Er…no! Those fears concerning overpopulation are more acute and relevant than ever, and certainly haven’t faded.

Collected letters from The Age. The first another annoyed response to the proposal of sending Melbourne’s surplus people to other parts of Victoria:

3/7:

Please stay away

I note correspondents referring to “decentralisation” as the solution to Melbourne’s overpopulation, some pointing out the relaxed lifestyle of provincial cities as a bonus (Letters, 26/6). Precisely how long will that, already fading, lifestyle last if you dump your excess baggage on us?

There will be people with dollar signs in their eyes who would simply love to wreck the rest of Victoria and my guess is they are the people who tell the pollies what to do. My response to “location, location, location” – is “p--- off, overpopulation destroys”.

– Christopher Monie, Ballarat

11/7:

Mere tinkering

Why do we need a carbon tax? Clearly the world is using too much carbon-rich fuel with resultant carbon dioxide emissions. Higher standards of living are only achieved by more consumption of worldly goods and the higher consumption of carbon-rich fuels. Population demand is the most significant driver in higher carbon dioxide emissions, and to tackle emission reduction while an ever-increasing world population continues unabated is like trying to correct a problem with only minor tinkering at the edges.

We may feel good because we are debating the pros and cons of small incremental changes but it does nothing to address the main cause of ever-increasing emissions.

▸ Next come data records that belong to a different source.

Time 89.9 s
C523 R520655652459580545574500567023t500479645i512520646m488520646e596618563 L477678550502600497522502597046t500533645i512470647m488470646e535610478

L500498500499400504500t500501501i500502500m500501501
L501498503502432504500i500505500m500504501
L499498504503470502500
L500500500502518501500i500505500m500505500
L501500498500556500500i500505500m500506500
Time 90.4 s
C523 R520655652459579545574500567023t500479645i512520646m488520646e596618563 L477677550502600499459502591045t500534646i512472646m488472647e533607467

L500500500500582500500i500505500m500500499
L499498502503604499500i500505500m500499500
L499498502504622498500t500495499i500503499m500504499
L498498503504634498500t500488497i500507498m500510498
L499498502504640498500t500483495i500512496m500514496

– Llew Sandford, Shepparton

13/7:

Too many people

It was a supreme irony that on Monday, July 11 – World Population Day – most of The Age letters were about the carbon tax, but there was not a word about Australia’s population boom and its role in increasing our carbon emissions. Nor were there any opinion pieces on the subject.

Projections made at the end of 2010 indicate that, if allowed to continue at the rate of 2 per cent per annum, Australia’s population could reach 35 million by 2050. Melbourne could reach 7 million. It is shameful that Australia is the greatest per capita emitter of carbon pollution in the world. In the carbon tax debate, federal Labor MP Kelvin Thomson pointed out: “We can’t reduce our carbon footprint if we keep on adding more feet.”

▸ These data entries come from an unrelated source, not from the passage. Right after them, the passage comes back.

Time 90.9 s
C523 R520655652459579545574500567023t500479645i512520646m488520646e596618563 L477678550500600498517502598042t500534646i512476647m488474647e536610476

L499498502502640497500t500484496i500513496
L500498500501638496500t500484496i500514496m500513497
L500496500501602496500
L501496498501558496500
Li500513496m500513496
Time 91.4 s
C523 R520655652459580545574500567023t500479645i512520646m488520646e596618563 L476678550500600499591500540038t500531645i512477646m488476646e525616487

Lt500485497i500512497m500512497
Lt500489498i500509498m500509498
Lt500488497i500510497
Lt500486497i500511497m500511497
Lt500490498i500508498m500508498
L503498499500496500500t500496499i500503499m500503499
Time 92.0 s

No matter how much we fork out in carbon taxes, we will never reach our targets in reducing carbon emissions if we do not reduce our skilled overseas migration to manageable levels and work out a sustainable population policy for Australia.

– Julianne Bell, Parkville

Herald-Sun, 20/7:

I’m sorry, but unless there is a global policy of population reduction, no amount of [carbon] tax is going to make one bit of difference.